Incluso a mí me parecieron graciosas mis palabras. Negué con la cabeza y dije: "No importa", y luego miré fijamente a Kim Minho. La verdad es que no me importaba lo productivas que hubieran sido las vacaciones de verano de Kim Minho.
—Hoy es jueves, cabrón.
—Sí.
—Hagámoslo el viernes. Mañana.
—...Eso es demasiado pronto.
—Deja de quejarte. Ya hemos esperado suficiente desde que terminaron las vacaciones.
Una mano gruesa me agarró del hombro y me sacudió violentamente. Mi delgado cuerpo se agitaba sin control. Intenté mantenerme firme, pero mis pies, calzados con pantuflas, resbalaron patéticamente sobre las baldosas, haciéndome tambalear. Apenas recuperé el equilibrio y giré la cabeza para ver a Kim Minho con una sonrisa torcida. Sentí que me ardía la cara de vergüenza. Maldita sea.
—Practica para mañana. ¿Entendido? Para mañana, maldita sea, haz que Go Yohan quede en ridículo. Si intentas demorarte más, también se te escapará la lengua, maldito bastardo.
Sentí un fuerte agarre en mi hombro. Dicen que los políticos establecen jerarquías con un apretón de manos, y no hay diferencia entre el baño del cuarto piso y una reunión de políticos. Siempre perdí en las luchas de poder, siempre fui el más débil.
—…Está bien.
—Bien. Me preocupaba que ese maldito bastardo volviera a tergiversar sus palabras. ¡Pero nuestro Kang Jun!

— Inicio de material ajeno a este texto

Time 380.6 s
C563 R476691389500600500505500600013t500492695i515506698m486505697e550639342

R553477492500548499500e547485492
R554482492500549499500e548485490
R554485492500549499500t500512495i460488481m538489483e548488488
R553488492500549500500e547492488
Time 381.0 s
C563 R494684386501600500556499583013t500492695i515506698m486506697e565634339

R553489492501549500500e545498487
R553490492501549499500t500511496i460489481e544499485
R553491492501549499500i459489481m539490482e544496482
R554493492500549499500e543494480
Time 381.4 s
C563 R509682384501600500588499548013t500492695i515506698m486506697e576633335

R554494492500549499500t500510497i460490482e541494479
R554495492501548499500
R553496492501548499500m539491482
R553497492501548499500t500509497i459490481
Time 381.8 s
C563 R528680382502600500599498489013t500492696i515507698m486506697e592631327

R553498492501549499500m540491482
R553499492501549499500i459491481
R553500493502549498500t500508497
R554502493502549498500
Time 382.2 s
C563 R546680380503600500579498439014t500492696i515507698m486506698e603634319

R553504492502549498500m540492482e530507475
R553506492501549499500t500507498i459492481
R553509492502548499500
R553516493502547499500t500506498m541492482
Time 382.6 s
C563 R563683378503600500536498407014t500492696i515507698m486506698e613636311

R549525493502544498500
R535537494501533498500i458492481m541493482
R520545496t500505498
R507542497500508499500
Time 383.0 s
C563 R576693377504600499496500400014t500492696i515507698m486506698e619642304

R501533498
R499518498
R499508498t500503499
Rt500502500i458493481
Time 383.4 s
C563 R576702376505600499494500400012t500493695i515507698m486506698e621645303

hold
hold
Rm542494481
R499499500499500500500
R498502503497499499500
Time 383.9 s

Sabía que podía contar con ese bastardo de Kang Jun. Bien, ahora que lo entiendes, eso es todo. Entonces, ¿mañana, de acuerdo? Mañana… Llama a Go Yohan después de clase. Busca un lugar adecuado. ¿Entendido?
La mano que tenía en mi hombro me soltó. En cuanto Kim Minho me soltó, escupió flema al suelo y salió tranquilamente del baño. Miré con furia en la dirección en la que se había ido Kim Minho mientras me arreglaba la camisa desaliñada.
Luego, al llegar a casa, me paré frente al espejo del vestidor.
—Ah, ah.
Relajé la boca, repitiendo mentalmente las palabras que tenía que decir. Las palabras que Kim Minho me había dictado. Las frases que podían derribar a Go Yohan. Humedecí mis lips secos y abrí la boca. Ah, ah. Las palabras se me clavaron en la garganta como espinas y no salían.
—...
Me agarré la garganta, que me escocía aunque no tenía nada enganchado.
La razón era simple. Estaba al borde de la derrota de Go Yohan. Además, tenía en mis manos la empuñadura de la lanza que lo atravesaría. Intenté abrir la boca de nuevo, pero mi garganta seguía bloqueada. Sentía como si estuviera cayendo en una tumba.
Sin embargo, al pensar en Go Yohan y respirar hondo, la ira me invadió ante la traición a la confianza que una vez depositó en mí. Como si Go Yohan hubiera considerado a Han Junwoo un falso amigo. ¿Acaso no era yo solo un juguete para él? ¿Por qué? ¿Por qué me convertí en el objetivo de Go Yohan?
—Sí, no tengo por qué ser indulgente con Go Yohan. No lo soy.
Intenté con todas mis fuerzas ignorar las abrumadoras emociones que me invadían.
—Ese cabrón no merece ninguna indulgencia.
De lo contrario, acabaría a merced de Kim Minho. No quiero volver jamás a ese pozo de vergüenza y miseria. El recuerdo de aquella época me ahoga.
Habla. Arranca la espina.
Me estaba asfixiando y me obligué a tragar la saliva que no bajaba. Con gran dificultad, abrí la boca y murmuré palabras que pensé que jamás diría en mi vida.
—Me gusta Go Yohan.
Mucho.
Tras soltar esas palabras, me quedé mirando al vacío durante un buen rato. En la silenciosa oscuridad, me surgió una pequeña curiosidad. Pasé la palma de la mano por el centro del pecho. En el instante en que coloqué la mano debajo de la clavícula, en el medio, murmuré.
—Maldita sea…
Me mordí el labio con fuerza, atormentado por los latidos acelerados de mi corazón, que parecía a punto de estallar. Me lo agarré rápidamente al pecho. La agonía se filtró entre mis labios apretados.